Through close readings of composers’ writings, musical analysis, and archival research conducted at the Paul Sacher Stiftung, I investigate this aphoristic aesthetic and its relationship to critical theory to better understand the lineage of musical modernists’ aphoristic works. After a brief discussion of form and repetition (or lack thereof) in the Bagatellen, I offer a reading of Theodor W. Adorno’s comments on Webern and his contemporaries, new music’s place in society, and the importance of fragmentation in art to argue from a cultural and philosophical standpoint that this aphoristic aesthetic has persisted and developed over time. To support this claim, I provide a list of other modernist musical fragments and miniatures spanning the twentieth century, closing with the so-called “Last Modernist,” Brian Ferneyhough, and his “fragment-forms.” This in-depth analysis of this aesthetic and Webern’s initial foray into it begins a long project of unpacking the musical make-up and philosophical foundations of the modernist musical aphorism.
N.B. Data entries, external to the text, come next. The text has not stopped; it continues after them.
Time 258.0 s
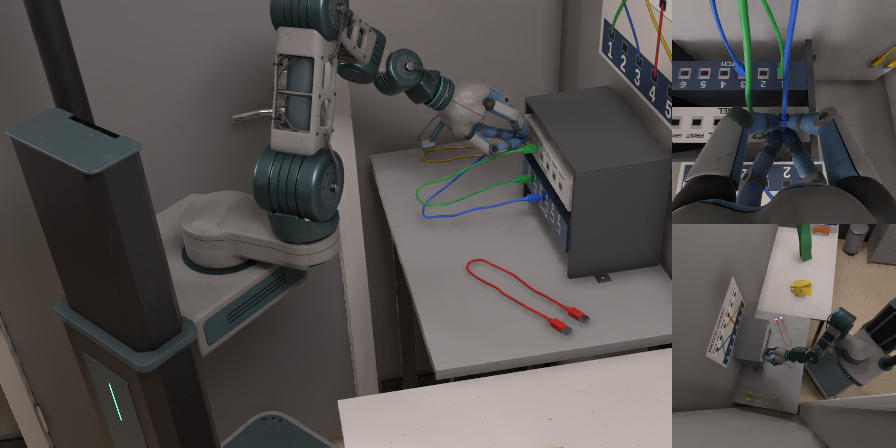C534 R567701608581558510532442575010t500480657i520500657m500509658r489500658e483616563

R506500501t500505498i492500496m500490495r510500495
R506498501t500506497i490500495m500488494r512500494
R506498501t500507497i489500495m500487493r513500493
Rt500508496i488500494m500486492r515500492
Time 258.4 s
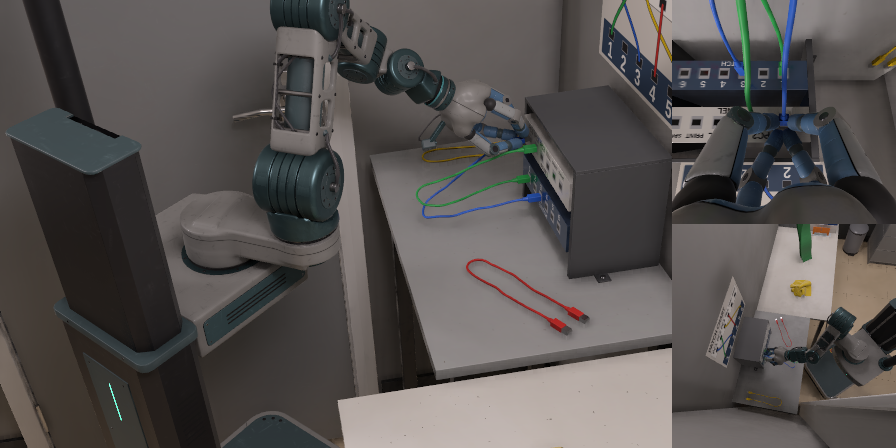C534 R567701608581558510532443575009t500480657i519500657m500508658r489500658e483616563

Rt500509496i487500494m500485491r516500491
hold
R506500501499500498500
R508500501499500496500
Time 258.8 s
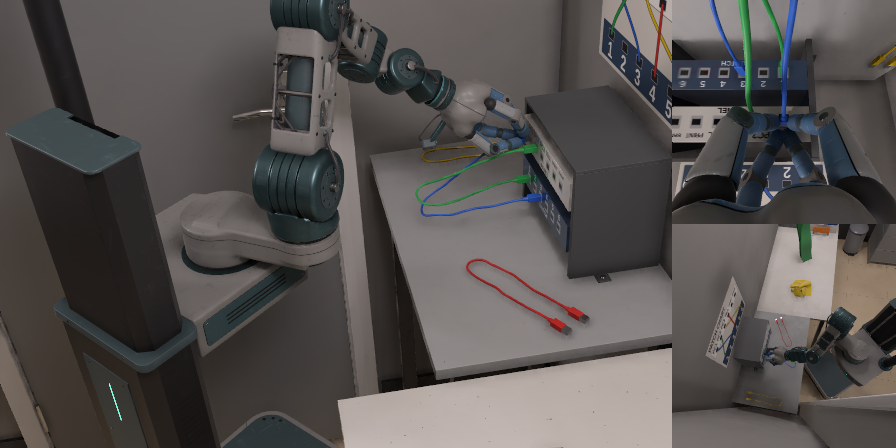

Lofty Goals and Lucky Breaks: Wind Quintet Transcriptions and the Formation of Canon
In March 1954, Woodwind Magazine published a controversial concert review by the New York–based hornist and composer Gunther Schuller. Schuller critiqued a recent concert of the Philadelphia Woodwind Quintet and particularly disparaged the concert’s programming, including the transcription of several movements of Ravel’s orchestral suite, Le Tombeau de Couperin (1919), by Mason Jones, the quintet’s hornist. Schuller himself had written a transcription of Le Tombeau de Couperin for his ensemble, the Metropolitan Woodwind Quintet, several years earlier. Despite Schuller’s impassioned disapproval of Jones’s transcription, however, Jones’s Tombeau prevails to this day as the more frequently performed version of Le Tombeau de Couperin for wind quintet.
Using Jones’s and Schuller’s transcriptions of Le Tombeau de Couperin as a case study, this paper addresses the relationship between transcriptions and the formation of musical canon, an aspect of transcription that has largely been untapped by scholars. Drawing on concert listings, concert reviews, and Schuller’s autobiography, I will first situate the Tombeau transcriptions within the landscape of wind quintet programming in the 1950s in New York City and Philadelphia. Then, drawing on musical features and performance considerations such as blend, register, and voicing, I will examine some of the similarities and differences between Schuller’s transcription, Jones’s transcription, and Ravel’s original orchestration of Le Tombeau de Couperin. Finally, I will use these findings to discuss the many constituent elements that contributed to the success and popularity of Jones’s transcription of Le Tombeau de Couperin.